Vector AI Agent: More Than Just Another AI Shortcut

Vector AI Agent: More Than Just Another AI Shortcut

If you use RoutineHub often, you’ve probably noticed the same thing I have: there are a lot of AI shortcuts now. Some are useful, but many feel like the same idea repeated again and again — basically a chat box connected to an API.

So when I first saw Vector AI Agent, I honestly thought it was going to be another one of those.

Then Mincofficial reached out and asked me to actually test it properly. I gave it a few days, used it with real tasks, and I have to admit it surprised me. It’s not perfect, but it does feel different from most AI shortcuts I’ve tried.

What makes it different

The main thing I liked is that Vector doesn’t just give one answer and stop.

Most AI shortcuts feel limited because you ask something, they reply, and that’s it. Vector can keep going through multiple steps. The devs call it a persistent tool-calling loop, but in simple terms, it means the shortcut can think through a task, use tools, check the result, and continue.

I tested it with a simple but useful task: scheduling a meeting for the next day at 11 AM.

Instead of just replying with instructions, Vector actually started calling tools and handled the process directly. I could see the notification saying it was scheduling the meeting, which made it feel less like a normal chatbot and more like an assistant actually doing the task.
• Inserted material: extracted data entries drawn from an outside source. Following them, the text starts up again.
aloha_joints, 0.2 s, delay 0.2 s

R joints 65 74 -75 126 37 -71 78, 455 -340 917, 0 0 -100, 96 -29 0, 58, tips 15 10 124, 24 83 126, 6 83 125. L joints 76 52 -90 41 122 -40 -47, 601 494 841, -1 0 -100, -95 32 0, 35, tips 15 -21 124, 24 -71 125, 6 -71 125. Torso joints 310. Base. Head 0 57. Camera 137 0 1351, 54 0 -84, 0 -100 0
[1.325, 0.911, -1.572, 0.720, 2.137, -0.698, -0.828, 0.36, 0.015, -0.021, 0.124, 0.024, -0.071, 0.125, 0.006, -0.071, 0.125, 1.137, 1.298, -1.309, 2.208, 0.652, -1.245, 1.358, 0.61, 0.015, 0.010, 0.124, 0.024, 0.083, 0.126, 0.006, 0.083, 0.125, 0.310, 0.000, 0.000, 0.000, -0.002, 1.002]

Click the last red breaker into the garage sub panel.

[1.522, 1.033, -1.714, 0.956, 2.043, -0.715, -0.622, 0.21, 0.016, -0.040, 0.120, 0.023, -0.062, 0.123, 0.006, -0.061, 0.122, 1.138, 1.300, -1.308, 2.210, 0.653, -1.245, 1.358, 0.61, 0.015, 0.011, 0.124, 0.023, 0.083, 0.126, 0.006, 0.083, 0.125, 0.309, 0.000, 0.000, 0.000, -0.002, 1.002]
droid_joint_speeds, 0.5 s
That was the moment where I started to see the difference. It wasn’t just giving me an answer. It was taking an action.

Model options

Another thing I liked is that you are not locked into just one model.
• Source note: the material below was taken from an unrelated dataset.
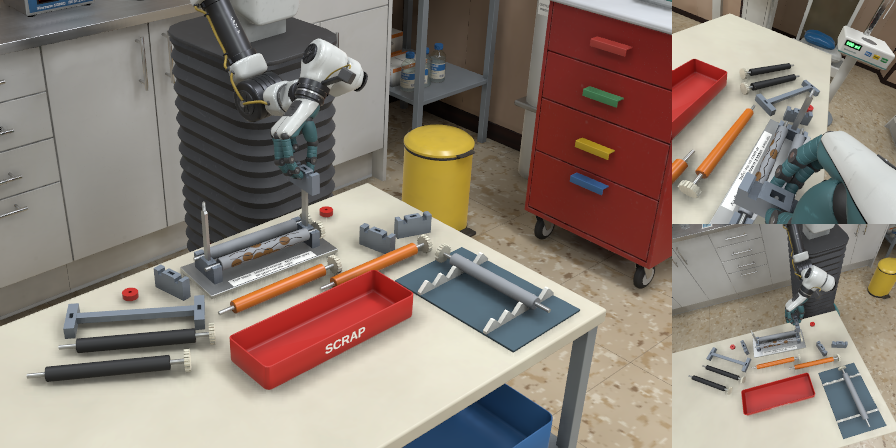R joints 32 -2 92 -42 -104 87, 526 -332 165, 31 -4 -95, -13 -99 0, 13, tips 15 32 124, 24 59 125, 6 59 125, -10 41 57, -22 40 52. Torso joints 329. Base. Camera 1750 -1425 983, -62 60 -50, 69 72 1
Vector has a companion shortcut called Vector Config, where you can change the model depending on what you need. For quick tasks, you can use something faster like GPT-5-Nano or Gemini 3 Flash. For heavier tasks, like code or JSON, you can switch to GLM-5.

One thing worth mentioning is that Gemini access depends on Mincofficial’s API setup, so it may not always be available. I actually prefer knowing that upfront instead of having the shortcut fail without any explanation.

Privacy

I also liked that Vector doesn’t overcomplicate things with accounts or extra services.

It creates one folder in iCloud Drive called Vector-AI, and that’s where its files live. Your name, memory file, and other local data stay there. If you want to reset or remove something, you can just delete the file.

That may sound basic, but I prefer this approach over shortcuts that ask for too many permissions or send things through unknown servers.

A few tips

I would recommend running Vector Config before using Vector seriously. Set your name, choose your default model, and adjust the basic settings first. It makes the experience smoother.

Also, the screenshot feature is probably one of the most useful parts. For example, if you are looking at an error message, some code, or something confusing on screen, you can ask Vector what you are looking at and it can give you context based on the screenshot.

It’s not something I expected to use much, but it ended up being one of the features I liked the most.

Final thoughts

Vector is not just another AI shortcut, at least not in the way I expected.

It still has some rough edges, and your experience will depend a lot on the model you choose, but the tool-calling loop makes it feel more capable than most shortcuts I’ve tested recently.

After using it for a few days, I can see why Mincofficial wanted me to try it properly. Vector AI Agent actually does things, not just replies to prompts. For anyone who likes AI shortcuts and wants something more useful than a simple chatbot, this one is worth checking out.

Mincofficial and Elc29 did a solid work with it.